Повисла тишина. Вспоминать мёртвых всегда тяжело. Наконец Чу Линьян перевёл разговор:
— Ладно, не будем о грустном. Вы ведь пришли не только проводить?
— Верно, — кивнул Вэй Юнь. — Ещё хотел узнать о положении на юго‑западе и… — он поднял глаза, в которых вдруг мелькнула почти детская мольба.
Чу Линьян насторожился и отвёл взгляд, стараясь сохранить спокойствие:
— И что же «и»?
— Старший брат, — начал Вэй Юнь, — ты был другом моего брата и брат моей невестки. Для меня ты как родной. Мой брат часто говорил, что ты искусен в делах и умеешь приумножать богатство. Не мог бы ты…
— Одолжить денег? — мгновенно понял Чу Линьян и прищурился. — Сколько же хочет занять малый хоу‑е?
— Немного, — невозмутимо ответил Вэй Юнь. — Для тебя — капля в море. Всего‑то на тысячу му земли в Лочжоу…
— Малый хоу‑е, — сдержанно усмехнулся Чу Линьян, — тысяча му? Да ты бы сразу пошёл грабить.
Вэй Юнь не смутился:
— Знаю, ты даёшь деньги под проценты. Я не прошу бесплатно, всё оплачу по ставке.
— Зачем тебе столько земли? — спросил Чу Линьян.
— Чтобы расселить беженцев и сеять хлеб.
— У меня ставка десять ли в месяц. Сможешь выплатить?
Вэй Юнь взглянул на Чу Юй. Та поняла без слов, вздохнула и твёрдо сказала:
— Сможем.
— О? — удивился Чу Линьян. — Чжэньго‑гун разбогател?
— Мы уверены, — ответила она, хоть и не слишком уверенно. — Земля у Сишуя подорожает.
Чу Линьян долго молчал, потом сказал:
— Раз уж моя сестра решила заняться делом, брат не станет мешать.
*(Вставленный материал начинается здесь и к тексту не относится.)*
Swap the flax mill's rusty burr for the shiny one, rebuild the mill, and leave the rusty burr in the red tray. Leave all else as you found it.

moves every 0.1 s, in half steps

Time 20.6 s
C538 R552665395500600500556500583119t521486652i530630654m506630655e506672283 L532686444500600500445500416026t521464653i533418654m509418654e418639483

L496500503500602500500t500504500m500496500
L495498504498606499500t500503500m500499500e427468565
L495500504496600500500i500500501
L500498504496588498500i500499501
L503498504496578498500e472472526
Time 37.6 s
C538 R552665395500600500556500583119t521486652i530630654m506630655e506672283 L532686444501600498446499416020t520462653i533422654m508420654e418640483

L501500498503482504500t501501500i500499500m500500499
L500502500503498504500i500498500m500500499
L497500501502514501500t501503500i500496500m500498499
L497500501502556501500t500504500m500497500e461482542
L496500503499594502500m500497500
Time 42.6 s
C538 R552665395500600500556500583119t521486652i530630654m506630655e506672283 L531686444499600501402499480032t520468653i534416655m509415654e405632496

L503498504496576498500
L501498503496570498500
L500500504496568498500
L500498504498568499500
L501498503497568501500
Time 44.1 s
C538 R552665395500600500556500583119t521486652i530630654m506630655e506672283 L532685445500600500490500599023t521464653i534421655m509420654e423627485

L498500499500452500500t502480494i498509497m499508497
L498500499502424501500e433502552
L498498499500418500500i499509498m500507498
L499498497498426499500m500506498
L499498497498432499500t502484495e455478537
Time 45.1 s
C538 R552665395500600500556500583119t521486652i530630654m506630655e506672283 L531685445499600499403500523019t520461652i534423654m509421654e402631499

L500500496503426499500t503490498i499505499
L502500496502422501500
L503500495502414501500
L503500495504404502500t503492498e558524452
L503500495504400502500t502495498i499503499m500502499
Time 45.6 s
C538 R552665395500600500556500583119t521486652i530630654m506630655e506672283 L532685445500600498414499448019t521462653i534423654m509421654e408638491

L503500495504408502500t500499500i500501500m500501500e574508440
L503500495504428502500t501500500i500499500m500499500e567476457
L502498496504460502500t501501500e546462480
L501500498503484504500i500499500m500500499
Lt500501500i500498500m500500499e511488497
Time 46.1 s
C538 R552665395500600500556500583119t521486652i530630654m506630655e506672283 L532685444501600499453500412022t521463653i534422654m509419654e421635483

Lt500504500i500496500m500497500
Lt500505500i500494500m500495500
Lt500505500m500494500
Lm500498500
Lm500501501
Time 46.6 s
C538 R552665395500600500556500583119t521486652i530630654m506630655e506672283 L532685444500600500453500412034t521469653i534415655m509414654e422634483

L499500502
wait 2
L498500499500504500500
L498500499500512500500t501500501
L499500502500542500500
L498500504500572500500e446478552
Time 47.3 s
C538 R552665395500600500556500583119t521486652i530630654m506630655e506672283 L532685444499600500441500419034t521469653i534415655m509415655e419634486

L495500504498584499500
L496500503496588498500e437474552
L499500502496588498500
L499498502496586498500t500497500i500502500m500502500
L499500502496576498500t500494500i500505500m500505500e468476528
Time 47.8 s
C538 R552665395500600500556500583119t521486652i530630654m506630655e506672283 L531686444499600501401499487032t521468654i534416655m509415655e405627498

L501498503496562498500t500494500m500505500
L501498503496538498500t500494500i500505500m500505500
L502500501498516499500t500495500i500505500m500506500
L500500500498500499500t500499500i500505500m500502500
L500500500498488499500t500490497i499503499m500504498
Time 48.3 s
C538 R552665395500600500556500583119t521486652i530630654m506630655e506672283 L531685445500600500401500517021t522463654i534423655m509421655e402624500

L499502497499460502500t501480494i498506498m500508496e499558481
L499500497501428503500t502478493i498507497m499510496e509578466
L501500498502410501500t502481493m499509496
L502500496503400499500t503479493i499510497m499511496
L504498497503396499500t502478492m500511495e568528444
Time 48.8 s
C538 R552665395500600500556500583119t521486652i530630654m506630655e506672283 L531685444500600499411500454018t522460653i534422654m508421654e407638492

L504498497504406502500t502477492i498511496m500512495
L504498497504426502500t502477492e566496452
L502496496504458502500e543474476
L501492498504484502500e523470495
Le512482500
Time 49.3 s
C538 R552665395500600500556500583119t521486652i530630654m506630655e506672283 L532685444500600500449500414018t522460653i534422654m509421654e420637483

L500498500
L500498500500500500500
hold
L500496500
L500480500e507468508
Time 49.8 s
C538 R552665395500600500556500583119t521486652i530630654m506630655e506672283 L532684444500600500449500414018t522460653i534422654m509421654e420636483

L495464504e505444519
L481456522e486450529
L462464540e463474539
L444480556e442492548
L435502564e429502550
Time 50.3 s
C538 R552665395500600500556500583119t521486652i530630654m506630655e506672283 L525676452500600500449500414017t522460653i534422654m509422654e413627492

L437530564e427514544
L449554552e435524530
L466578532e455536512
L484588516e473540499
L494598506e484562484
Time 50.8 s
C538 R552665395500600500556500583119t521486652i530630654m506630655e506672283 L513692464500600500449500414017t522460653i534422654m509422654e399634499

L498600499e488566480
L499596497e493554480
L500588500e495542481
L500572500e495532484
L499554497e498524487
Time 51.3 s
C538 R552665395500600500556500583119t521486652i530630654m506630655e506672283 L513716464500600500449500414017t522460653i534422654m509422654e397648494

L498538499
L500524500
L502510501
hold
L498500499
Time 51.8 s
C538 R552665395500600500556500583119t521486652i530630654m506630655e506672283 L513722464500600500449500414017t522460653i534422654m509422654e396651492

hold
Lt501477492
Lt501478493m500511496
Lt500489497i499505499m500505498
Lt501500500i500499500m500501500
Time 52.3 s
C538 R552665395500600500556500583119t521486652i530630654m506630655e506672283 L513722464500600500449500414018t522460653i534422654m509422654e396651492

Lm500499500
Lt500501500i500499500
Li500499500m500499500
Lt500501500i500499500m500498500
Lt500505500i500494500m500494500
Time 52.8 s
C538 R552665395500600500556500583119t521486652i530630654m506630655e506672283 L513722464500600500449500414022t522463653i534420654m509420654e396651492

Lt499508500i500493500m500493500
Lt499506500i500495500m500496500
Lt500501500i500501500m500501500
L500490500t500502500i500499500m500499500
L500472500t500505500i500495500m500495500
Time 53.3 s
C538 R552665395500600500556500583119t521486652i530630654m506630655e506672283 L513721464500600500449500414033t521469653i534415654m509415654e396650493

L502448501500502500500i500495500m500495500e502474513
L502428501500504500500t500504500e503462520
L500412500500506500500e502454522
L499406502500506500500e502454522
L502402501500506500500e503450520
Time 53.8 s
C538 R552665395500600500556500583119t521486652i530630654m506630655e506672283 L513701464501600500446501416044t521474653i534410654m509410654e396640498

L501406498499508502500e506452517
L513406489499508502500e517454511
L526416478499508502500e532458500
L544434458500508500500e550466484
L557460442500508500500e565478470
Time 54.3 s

Деньги я дам, велю пересчитать и пришлю серебряные билеты к вечеру.
Оба облегчённо выдохнули. Чу Линьян, глядя на них, не удержался от мягкой, почти отеческой улыбки. Чу Юй на миг растерялась, встретив этот взгляд.
— Раньше я не позволял тебе провожать, — тихо сказал он. — Не хочу, чтобы тебе было тяжело. И в этот раз не нужно.
Она кивнула:
— Хорошо.
Больше слов не понадобилось.
Когда они вернулись в столовую, все уже закончили еду. После прощаний Чу Цзяньчан и Се Юнь хотели проводить гостей, но Чу Линьян остановил их:
— Мы с А‑Цзинь проводим.
Чу Цзинь, будто ожидая этого, молча пошла следом.
Они вышли в галерею. Мужчины шли впереди, беседуя, а сзади, на расстоянии, шли две сестры. Долгое молчание нарушила Чу Цзинь:
— Прости.
Чу Юй удивлённо обернулась. Лицо сестры было безжизненным, словно маска.
— Что с тобой?
— Ничего, — ровно ответила та. — Просто хочу извиниться.
Чу Юй молчала.
— Когда тебе было двенадцать, ты спасала котёнка из колодца, — продолжила Чу Цзинь. — Я обещала держать верёвку, но «упала в обморок». Ты просидела там весь день. Это было нарочно. Прости.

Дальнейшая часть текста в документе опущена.